China Ends Solar Panel Export Tax Rebates: A New Era for Global PV Competition
China Ends Solar Panel Export Tax Rebates: A New Era for Global PV Competition
On January 9, 2026, China announced the full abolition of VAT export tax rebates for solar panels starting April 1, 2026, following a 2024 cut from 13% to 9%. This marks a key shift from policy support to market-driven competition in China’s PV sector, covering core products like solar cells and modules.
Industry estimates show the 9% rebate removal will raise export costs by ~0.8 cents per watt, squeezing short-term margins amid global supply gluts. The three-month transition period has spurred a rush to export, with some factories boosting output before the deadline, though leaders like Canadian Solar adopt a prudent, long-term stance.

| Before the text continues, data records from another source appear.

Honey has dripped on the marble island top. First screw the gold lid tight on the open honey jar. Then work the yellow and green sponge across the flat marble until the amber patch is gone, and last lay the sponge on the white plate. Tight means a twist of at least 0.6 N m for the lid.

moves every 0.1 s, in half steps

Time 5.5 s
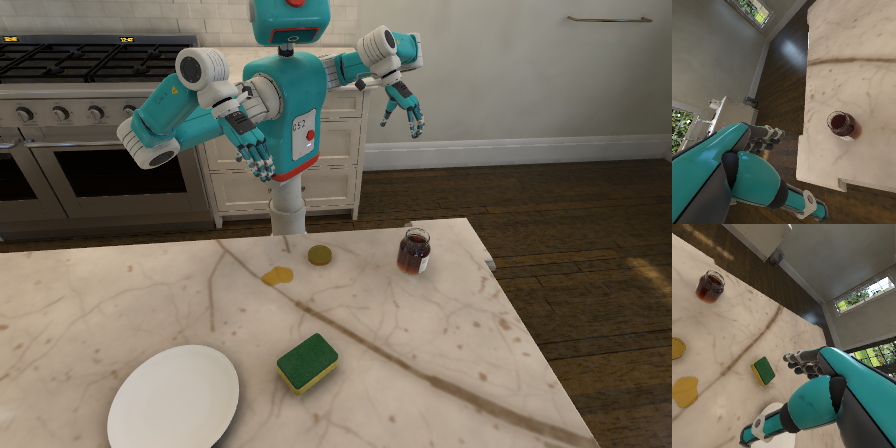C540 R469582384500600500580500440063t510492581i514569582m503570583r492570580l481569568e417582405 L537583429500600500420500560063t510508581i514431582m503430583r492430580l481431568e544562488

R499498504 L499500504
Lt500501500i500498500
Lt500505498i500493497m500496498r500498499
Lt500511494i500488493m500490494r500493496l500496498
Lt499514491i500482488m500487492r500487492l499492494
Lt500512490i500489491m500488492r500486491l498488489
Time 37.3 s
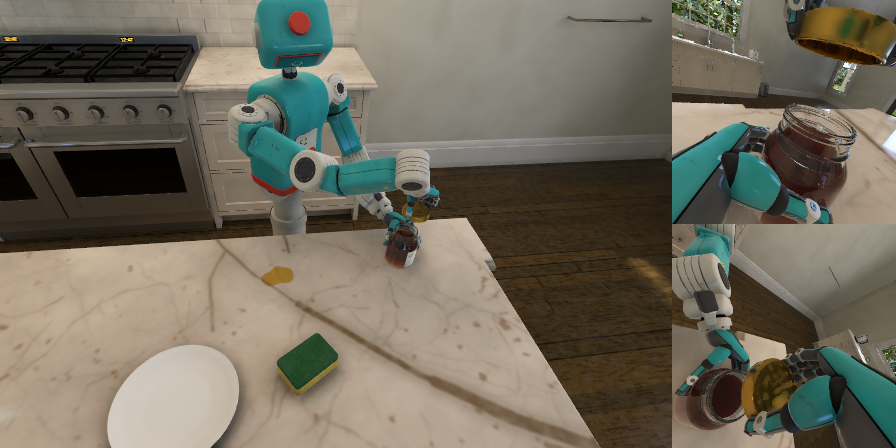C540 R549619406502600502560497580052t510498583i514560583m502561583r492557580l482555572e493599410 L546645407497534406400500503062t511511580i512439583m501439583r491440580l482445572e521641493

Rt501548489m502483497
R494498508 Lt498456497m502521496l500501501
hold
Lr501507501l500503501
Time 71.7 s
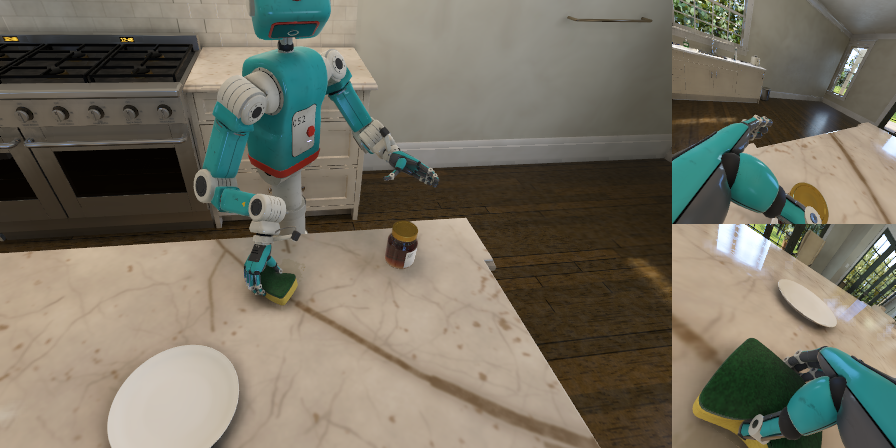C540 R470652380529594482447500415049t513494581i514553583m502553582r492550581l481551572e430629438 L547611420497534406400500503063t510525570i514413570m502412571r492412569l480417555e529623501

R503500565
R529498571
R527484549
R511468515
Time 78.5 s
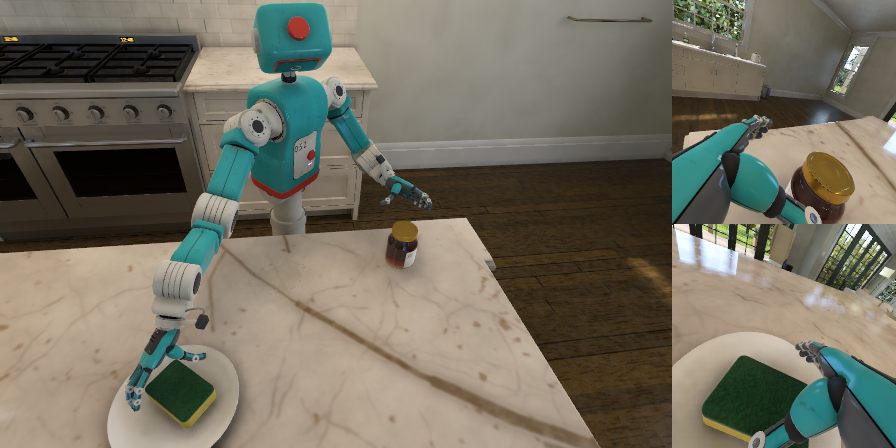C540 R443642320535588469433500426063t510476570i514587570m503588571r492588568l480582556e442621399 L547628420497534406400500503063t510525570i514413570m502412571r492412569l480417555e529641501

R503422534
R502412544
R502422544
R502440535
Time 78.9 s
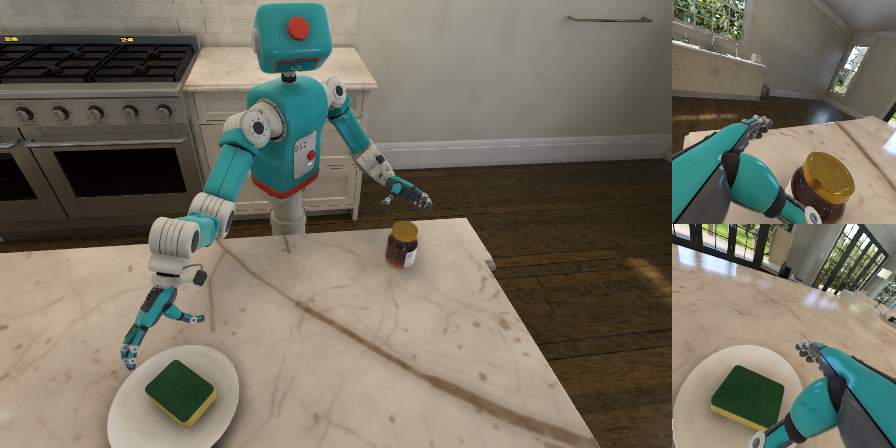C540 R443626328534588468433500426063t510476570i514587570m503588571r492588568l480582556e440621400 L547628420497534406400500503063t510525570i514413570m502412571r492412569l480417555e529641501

The policy aims to curb price wars and drive quality upgrades. For years, tax rebates fueled cut-throat competition and trade frictions, while China’s PV giants faced 2025 losses. Experts hail the move as necessary to phase out inefficient capacity, favoring firms with tech and brand strength.
Enterprises are now shifting to high-efficiency products and global localization, using hubs like Hungary and the UAE to offset costs. While short-term consolidation is inevitable, the policy paves the way for rational global pricing and reduced tensions, signaling a mature, sustainable Chinese PV supply chain.